A completare l’opera ci si mette Macron che nel tentativo di raccogliere consensi sulla guerra in Ucraina promuove a spron battuto slogan come “sostenere la resistenza e l’indipendenza dei popoli” o “cacciare gli invasori stranieri”…. e così facendo si accende da solo la miccia sotto al culo.
La scintilla scatta il 2 marzo.
Nel carcere di Arles, nel Sud della Francia uno dei prigionieri politici dell’indipendentismo corso, Yvan Colonna, detenuto in regime di alta sorveglianza, viene aggredito e ridotto in fin di vita.
Parte l’ondata di mobilitazioni in tutta l’isola. Nei giorni successivi a Calvi e ad Ajaccio ci sono manifestazioni e scontri e viene incendiato il Palazzo di Giustizia. L’11 marzo, a Porto Vecchio, un reparto della gendarmeria nazionale viene assaltato e sempre ad Ajaccio, i lavoratori del Sindacatu travagliadori corsi (Stc) impediscono l’attracco di un traghetto francese proveniente da Tolone, con a bordo diversi agenti antisommossa. Le università e le scuole vengono occupate e diventano il centro promotore delle rivolte. Viene dato fuoco all’Ufficio delle Entrate e vengono occupati edifici pubblici nelle principali città dell’isola.
Il culmine degli scontri si raggiunge il 13 marzo a Bastia: sono settantasette i feriti tra i gendarmi e altrettanti quelli tra i manifestanti. Dal corteo di diecimila persone, aperto dallo striscione con la foto di Yvan Colonna che reca la scritta Statu francese assasinu, si stacca un gruppo di circa trecento giovani che assalta la Prefettura per cinque ore, lanciando seicentocinquanta bottiglie molotov. Le forze di polizia rispondono con granate, fumogeni e proiettili di gomma, ma le munizioni finiscono e la “gloriosa” Gendarmerie è costretta alla ritirata.
Dopo 10 giorni di tumulti, il governo francese è costretto a cedere. Un fallimento totale.
Il primo ministro francese Jean Castex dispone la revoca delle misure di massima sicurezza per Alain Ferrandi e Pierre Alessandri, indipendentisti condannati all’ergastolo, e il Ministero della Giustizia apre una commissione d’inchiesta sulla morte di Yvan Colonna.
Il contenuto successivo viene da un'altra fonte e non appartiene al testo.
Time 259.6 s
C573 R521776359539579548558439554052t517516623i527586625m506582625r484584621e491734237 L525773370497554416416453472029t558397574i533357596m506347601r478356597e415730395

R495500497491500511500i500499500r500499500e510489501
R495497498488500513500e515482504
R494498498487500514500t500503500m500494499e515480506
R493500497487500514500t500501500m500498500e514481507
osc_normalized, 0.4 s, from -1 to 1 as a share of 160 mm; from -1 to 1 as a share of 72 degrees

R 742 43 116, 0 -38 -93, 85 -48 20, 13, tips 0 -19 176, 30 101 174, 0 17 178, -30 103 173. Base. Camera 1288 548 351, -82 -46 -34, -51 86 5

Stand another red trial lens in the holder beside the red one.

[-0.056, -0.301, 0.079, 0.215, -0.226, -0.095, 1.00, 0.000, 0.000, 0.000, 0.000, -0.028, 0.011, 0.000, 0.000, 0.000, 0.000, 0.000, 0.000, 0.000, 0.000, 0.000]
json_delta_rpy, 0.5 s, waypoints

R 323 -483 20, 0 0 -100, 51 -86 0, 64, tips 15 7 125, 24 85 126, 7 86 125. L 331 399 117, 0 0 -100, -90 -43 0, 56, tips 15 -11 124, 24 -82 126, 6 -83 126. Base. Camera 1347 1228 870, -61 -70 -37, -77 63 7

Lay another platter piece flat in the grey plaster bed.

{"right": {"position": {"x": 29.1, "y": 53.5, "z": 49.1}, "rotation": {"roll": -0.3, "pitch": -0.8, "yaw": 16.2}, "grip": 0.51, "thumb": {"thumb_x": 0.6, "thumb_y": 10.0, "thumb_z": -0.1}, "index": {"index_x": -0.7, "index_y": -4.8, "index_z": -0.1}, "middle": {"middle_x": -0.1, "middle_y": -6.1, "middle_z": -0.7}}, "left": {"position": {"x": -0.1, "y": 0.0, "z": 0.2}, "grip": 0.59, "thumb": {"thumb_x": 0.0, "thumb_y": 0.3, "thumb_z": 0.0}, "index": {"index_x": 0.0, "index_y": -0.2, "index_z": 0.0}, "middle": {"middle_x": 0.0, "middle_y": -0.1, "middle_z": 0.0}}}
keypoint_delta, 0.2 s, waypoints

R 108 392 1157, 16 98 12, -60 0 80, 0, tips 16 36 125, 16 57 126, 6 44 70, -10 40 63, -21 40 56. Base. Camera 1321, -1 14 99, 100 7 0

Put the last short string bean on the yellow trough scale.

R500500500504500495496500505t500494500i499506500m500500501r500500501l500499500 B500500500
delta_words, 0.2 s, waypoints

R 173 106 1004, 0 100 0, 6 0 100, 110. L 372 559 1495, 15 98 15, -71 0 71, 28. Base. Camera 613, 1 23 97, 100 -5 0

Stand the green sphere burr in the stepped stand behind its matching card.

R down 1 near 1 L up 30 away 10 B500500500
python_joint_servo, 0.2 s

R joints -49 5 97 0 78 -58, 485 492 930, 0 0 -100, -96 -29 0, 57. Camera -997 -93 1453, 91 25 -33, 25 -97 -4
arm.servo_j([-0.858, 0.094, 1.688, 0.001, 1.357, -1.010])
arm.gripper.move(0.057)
Il Ministro degli Interni Gérald Darmanin promette “contrattazioni di portata storica, che potrebbero portare all’autonomia della Corsica” e pochi giorni dopo lo stesso Macron ribadisce un’apertura da parte del governo francese. Niente di strano, considerando che si avvicina la fine del mandato per Macron e che le elezioni di Aprile rendono precaria la posizione del suo governo schierato apertamente per l’intervento in Ucraina al seguito della NATO. La questione corsa entra, quindi, nel teatrino della politica francese e diventa campo di battaglia elettorale. In Corsica intanto, non si festeggia, ma si preannunciano nuove mobilitazioni.
Esprimiamo la massima solidarietà al popolo corso.
Per l’autodeterminazione, avanti fino alla cacciata degli occupanti francesi!
“Per fare la guerra, la classe dominante ha bisogno di mobilitare e intruppare parte delle masse popolari, ha bisogno del loro sostegno e della loro partecipazione attiva, che cerca elargendo promesse di vario tipo (prima fra tutte i benefici della ripartizione delle briciole dei proventi di guerra). Oggi la borghesia imperialista non ha nulla da promettere alle masse popolari e sicuramente non ha nulla da concedere loro. Anzi, è in grande difficoltà di fronte alla mobilitazione che le masse popolari conducono per far fronte agli effetti più devastanti della crisi e alla guerra di sterminio non dichiarata già dispiegata contro di loro.
La classe dominante non ha credito, non gode della fiducia delle ampie masse e non riesce a mobilitarle facilmente sul terreno di una guerra con “non è la loro”. La borghesia imperialista sa quali sono le condizioni in cui un’eventuale guerra imperialista inizia, ma non ha – né può avere – la benché minima certezza rispetto a come finirà (come dimostra tutta la storia del XX secolo e anche la recente, precipitosa, fuga degli USA dall’Afghanistan). La mobilitazione delle masse popolari è per l’azione della classe dominante la principale incognita e il principale deterrente”.
Lo abbiamo scritto sul numero scorso di Resistenza (“Guerra e rivoluzione”) e benché formalmente la rivolta corsa non abbia nessun legame diretto con la guerra in Ucraina, essa è una chiara dimostrazione di questo principio.